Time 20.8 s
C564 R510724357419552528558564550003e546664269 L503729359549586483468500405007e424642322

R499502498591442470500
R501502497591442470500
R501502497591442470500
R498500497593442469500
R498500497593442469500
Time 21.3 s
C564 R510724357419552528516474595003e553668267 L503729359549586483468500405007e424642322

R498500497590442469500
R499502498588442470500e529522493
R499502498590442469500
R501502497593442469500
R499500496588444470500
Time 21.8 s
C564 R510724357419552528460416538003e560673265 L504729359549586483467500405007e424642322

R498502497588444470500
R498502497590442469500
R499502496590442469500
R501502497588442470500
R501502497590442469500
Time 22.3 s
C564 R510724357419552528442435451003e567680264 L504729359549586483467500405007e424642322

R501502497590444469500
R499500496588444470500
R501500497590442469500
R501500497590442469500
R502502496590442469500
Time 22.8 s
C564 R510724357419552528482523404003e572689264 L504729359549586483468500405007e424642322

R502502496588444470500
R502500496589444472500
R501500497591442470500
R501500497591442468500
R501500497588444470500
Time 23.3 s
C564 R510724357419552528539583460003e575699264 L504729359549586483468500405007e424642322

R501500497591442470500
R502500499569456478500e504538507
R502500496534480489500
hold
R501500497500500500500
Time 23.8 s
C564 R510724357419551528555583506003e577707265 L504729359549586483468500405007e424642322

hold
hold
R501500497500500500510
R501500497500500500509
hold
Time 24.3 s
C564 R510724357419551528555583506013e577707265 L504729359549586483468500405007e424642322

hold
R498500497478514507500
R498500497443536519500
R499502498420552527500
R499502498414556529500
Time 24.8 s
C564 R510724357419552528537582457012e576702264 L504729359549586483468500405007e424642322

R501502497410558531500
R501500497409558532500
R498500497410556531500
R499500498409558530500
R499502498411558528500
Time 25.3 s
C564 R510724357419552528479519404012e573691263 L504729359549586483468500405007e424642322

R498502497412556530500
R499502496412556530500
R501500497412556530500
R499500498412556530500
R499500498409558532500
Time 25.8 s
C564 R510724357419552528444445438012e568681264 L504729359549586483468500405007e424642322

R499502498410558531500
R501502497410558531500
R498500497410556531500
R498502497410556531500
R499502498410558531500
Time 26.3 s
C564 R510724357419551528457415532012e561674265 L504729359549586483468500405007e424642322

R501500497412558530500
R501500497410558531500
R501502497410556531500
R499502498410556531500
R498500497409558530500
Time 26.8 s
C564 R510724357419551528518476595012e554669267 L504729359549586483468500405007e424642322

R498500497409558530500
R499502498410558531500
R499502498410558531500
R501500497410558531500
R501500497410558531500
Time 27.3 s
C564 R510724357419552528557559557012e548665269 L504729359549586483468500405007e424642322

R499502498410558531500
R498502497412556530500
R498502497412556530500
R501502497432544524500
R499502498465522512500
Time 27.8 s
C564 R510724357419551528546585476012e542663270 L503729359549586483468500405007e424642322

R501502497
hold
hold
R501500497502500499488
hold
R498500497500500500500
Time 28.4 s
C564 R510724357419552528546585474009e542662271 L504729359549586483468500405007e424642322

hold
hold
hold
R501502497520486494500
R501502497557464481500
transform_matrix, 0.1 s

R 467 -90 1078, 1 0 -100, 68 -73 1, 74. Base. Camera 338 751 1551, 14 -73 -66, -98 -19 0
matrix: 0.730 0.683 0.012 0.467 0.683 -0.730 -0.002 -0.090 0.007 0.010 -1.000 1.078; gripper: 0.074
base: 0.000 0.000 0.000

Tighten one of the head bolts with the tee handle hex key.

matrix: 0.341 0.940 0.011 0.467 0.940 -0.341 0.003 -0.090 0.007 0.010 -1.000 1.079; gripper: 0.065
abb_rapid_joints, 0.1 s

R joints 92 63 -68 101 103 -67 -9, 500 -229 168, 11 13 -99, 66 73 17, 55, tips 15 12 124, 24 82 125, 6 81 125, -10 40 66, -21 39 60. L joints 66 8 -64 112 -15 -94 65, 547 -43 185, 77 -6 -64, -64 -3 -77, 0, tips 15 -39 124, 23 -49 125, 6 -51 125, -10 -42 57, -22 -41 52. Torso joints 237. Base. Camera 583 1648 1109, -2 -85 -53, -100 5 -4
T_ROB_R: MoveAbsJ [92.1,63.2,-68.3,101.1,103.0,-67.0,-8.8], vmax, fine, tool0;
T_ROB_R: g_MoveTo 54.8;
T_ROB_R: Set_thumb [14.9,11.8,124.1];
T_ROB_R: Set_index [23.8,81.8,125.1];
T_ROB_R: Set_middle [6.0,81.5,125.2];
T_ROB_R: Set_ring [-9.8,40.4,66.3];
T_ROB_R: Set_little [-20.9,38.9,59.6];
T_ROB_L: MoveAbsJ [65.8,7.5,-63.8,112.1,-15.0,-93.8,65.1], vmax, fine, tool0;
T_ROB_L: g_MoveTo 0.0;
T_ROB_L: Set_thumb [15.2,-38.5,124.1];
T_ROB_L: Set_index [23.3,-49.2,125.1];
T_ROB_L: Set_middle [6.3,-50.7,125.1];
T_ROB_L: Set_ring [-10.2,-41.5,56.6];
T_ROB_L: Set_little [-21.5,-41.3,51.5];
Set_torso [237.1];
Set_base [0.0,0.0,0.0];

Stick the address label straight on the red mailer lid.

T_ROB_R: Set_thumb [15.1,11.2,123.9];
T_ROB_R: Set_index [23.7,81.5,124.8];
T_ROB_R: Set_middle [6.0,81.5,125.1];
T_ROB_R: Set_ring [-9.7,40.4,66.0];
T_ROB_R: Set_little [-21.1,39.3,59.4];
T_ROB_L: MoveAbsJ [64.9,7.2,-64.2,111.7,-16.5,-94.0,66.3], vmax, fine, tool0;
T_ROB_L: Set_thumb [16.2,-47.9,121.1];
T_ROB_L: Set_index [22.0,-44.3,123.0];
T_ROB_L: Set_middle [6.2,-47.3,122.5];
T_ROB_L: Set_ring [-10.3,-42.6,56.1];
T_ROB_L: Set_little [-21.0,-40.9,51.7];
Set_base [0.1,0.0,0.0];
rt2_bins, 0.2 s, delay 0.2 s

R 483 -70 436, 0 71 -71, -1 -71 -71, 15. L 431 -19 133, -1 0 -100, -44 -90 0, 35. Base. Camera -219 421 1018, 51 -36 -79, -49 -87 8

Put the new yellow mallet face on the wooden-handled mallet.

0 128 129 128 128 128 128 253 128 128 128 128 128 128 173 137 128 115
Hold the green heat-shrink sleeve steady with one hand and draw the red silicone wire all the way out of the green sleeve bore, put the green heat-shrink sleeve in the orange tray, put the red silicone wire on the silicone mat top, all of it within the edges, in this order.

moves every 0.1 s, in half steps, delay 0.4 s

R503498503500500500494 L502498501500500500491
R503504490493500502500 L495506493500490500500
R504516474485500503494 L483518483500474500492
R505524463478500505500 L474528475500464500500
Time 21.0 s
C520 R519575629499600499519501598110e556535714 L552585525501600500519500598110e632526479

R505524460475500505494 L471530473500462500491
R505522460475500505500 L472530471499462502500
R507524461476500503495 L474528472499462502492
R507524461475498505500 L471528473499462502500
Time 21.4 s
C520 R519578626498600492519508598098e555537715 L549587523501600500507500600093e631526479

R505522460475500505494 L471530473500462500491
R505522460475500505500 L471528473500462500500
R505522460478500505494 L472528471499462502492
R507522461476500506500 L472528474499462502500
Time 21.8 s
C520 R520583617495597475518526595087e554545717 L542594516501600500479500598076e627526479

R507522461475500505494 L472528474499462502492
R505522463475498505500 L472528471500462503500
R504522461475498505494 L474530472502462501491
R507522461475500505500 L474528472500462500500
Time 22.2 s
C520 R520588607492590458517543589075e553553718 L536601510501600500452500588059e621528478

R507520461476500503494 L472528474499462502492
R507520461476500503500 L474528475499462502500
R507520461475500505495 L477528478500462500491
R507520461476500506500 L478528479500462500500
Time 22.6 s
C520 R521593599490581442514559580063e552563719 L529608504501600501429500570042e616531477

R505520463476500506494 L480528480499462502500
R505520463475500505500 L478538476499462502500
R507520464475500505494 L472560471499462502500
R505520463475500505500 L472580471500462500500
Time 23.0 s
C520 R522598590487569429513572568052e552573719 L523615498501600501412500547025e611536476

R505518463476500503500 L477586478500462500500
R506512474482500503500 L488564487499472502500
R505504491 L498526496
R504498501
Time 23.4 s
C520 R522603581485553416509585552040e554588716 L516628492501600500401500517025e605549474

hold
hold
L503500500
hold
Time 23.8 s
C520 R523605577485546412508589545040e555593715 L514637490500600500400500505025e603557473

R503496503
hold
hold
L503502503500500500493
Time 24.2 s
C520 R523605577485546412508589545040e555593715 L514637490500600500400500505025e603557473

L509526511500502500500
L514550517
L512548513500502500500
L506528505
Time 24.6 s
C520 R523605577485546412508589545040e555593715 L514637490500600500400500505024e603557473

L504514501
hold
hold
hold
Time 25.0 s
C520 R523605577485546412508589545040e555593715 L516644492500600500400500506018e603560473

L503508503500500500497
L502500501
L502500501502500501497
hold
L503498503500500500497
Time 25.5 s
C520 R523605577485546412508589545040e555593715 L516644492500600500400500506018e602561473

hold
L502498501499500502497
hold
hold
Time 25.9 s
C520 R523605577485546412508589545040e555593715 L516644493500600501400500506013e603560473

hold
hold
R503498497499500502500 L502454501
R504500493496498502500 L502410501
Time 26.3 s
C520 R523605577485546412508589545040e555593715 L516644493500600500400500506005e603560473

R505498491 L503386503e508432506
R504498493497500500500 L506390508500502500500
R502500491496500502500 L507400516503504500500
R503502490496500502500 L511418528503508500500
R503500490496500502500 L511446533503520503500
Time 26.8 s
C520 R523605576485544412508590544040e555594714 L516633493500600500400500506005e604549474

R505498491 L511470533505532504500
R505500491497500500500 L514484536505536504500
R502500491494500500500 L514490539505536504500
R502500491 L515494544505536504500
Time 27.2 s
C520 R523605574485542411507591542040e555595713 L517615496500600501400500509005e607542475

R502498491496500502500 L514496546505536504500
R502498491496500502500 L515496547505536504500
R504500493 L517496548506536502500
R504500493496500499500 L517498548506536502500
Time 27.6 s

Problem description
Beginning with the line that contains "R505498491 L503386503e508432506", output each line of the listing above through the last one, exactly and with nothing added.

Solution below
R505498491 L503386503e508432506
R504498493497500500500 L506390508500502500500
R502500491496500502500 L507400516503504500500
R503502490496500502500 L511418528503508500500
R503500490496500502500 L511446533503520503500
Time 26.8 s
C520 R523605576485544412508590544040e555594714 L516633493500600500400500506005e604549474

R505498491 L511470533505532504500
R505500491497500500500 L514484536505536504500
R502500491494500500500 L514490539505536504500
R502500491 L515494544505536504500
Time 27.2 s
C520 R523605574485542411507591542040e555595713 L517615496500600501400500509005e607542475

R502498491496500502500 L514496546505536504500
R502498491496500502500 L515496547505536504500
R504500493 L517496548506536502500
R504500493496500499500 L517498548506536502500
Time 27.6 s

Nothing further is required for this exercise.